Chair of Saint Peter


Chair of Saint Peter
The Chair of Saint Peter (bottom, center), by Bernini in St. Peter's Basilica, Rome
The Cathedra Petri, seen from behind the High Altar of St. Peter's

The Chair of Saint Peter is a relic conserved in St. Peter's Basilica, enclosed in a gilt bronze casing that was designed by Gian Lorenzo Bernini and executed 1647-53.

The chair of a bishop is a cathedra. The cathedra in Saint Peter's Basilica was once used by the popes. It was therefore often thought to have been used by Saint Peter himself, but was in fact a gift from Charles the Bald to the Pope in 875.[1]

Like many medieval reliquaries it takes the form of the relic it protects, in this case a chair. Symbolically, the chair Bernini designed had no earthly counterpart in actual contemporary furnishings: it is formed entirely of scrolling members, enclosing a coved panel where the upholstery pattern is rendered as a low relief of Christ giving the keys to Peter. Large angelic figures flank an openwork panel beneath a highly realistic bronze seat cushion, vividly empty: the relic is encased within.[2] The cathedra is lofted on splayed scrolling bars that appear to be effortlessly supported by four over-lifesize bronze Doctors of the Church. The cathedra appears to hover over the altar in the basilica's apse, lit by a central tinted window through which light streams, illuminating the gilded glory of sunrays and sculpted clouds that surrounds the window. Like Bernini's Ecstasy of St Theresa, this is a definitive fusion[3] of the Baroque arts, unifying sculpture and richly polychrome architecture and manipulating effects of light.

Jesus' words to Peter in Matthew 16:18–19, "You are Peter, and upon this Rock, I will build my Church and the gates of Hell shall not prevail against it. To you have I entrusted the keys of the Kingdom of Heaven and whatever you bind on earth will be bound in heaven, and whatever you loose on earth will be loosed in heaven", are inscribed in Latin in the apse, within which is placed Bernini's monument enclosing the wooden chair, both of which are seen as symbolic of the authority of the Bishop of Rome as Vicar of Christ and successor of Saint Peter.

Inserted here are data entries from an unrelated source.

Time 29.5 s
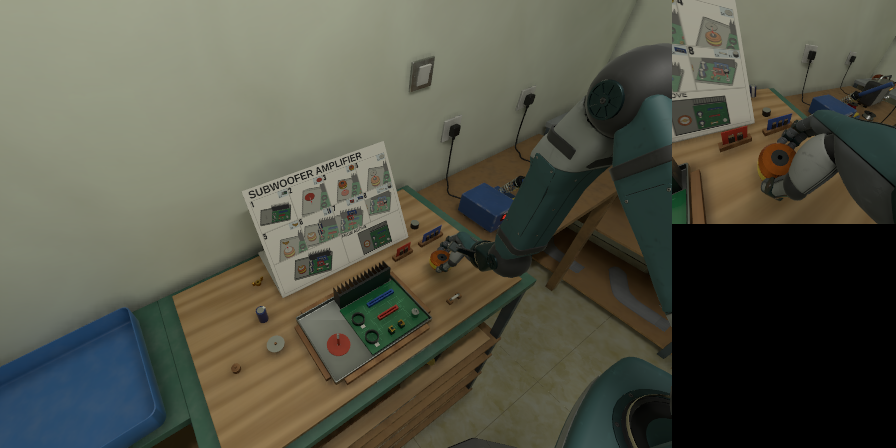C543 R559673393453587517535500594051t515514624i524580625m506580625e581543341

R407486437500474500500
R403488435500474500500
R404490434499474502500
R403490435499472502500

Early martyrologies indicate that two liturgical feasts were celebrated in Rome, centuries before the time of Charles the Bald, in honour of earlier chairs associated with Saint Peter, one of which was kept in the baptismal chapel of Saint Peter's Basilica, the other at the catacomb of Priscilla.[4] The dates of these celebrations were January 18 and February 22. No surviving chair has been identified with either of these chairs. The feasts thus became associated with an abstract understanding of the "Chair of Peter", which by synecdoche signifies the episcopal office of the Pope as Bishop of Rome, an office considered to have been first held by Saint Peter, and thus extended to the diocese, the See of Rome. Though both feasts were originally associated with Saint Peter's stay in Rome, the ninth-century form of the Martyrologium Hieronymianum associated the January 18 feast with his stay in Rome, and the February 22 feast with his stay at Antioch.

The two feasts were included in the Tridentine Calendar with the rank of Double, which Pope Clement VIII raised in 1604 to the newly invented rank of Greater Double. In the year 1960 Pope John XXIII removed from the General Roman Calendar eight feast days that were second feasts of a single saint or mystery: one of them was the January 18 feast of the Chair of Peter.[5] The February 22 celebration became a Second-Class Feast. This calendar was incorporated in the 1962 Roman Missal of Pope John XXIII, whose continued use as an extraordinary form of the Roman Rite is authorized under the conditions indicated in the motu proprio Summorum Pontificum In the new classification introduced in 1969 the February 22 celebration appears in the Roman Calendar with the rank of Feast. Those traditionalist Catholics who do not accept the changes made by Pope John XXIII continue to celebrate both feast days: "St Peter's Chair at Rome" on January 18 and the "Chair of St Peter at Antioch" on February 22.

References

  1. ^ Interior of St Peter's Basilica.
  2. ^ In late seventeenth-century Venice, Andrea Brustolon constructed a few grandiose armchairs that employ similar sculptural figures doing duty as front legs and armrest supports.
  3. ^ See Gesamtkunstwerk
  4. ^ Catholic Encyclopedia: "Chair of Peter"
  5. ^ Variationes in Breviario et Missali Romano ad normam novi Codicis Rubricarum, I — Variationes in calendario, 8.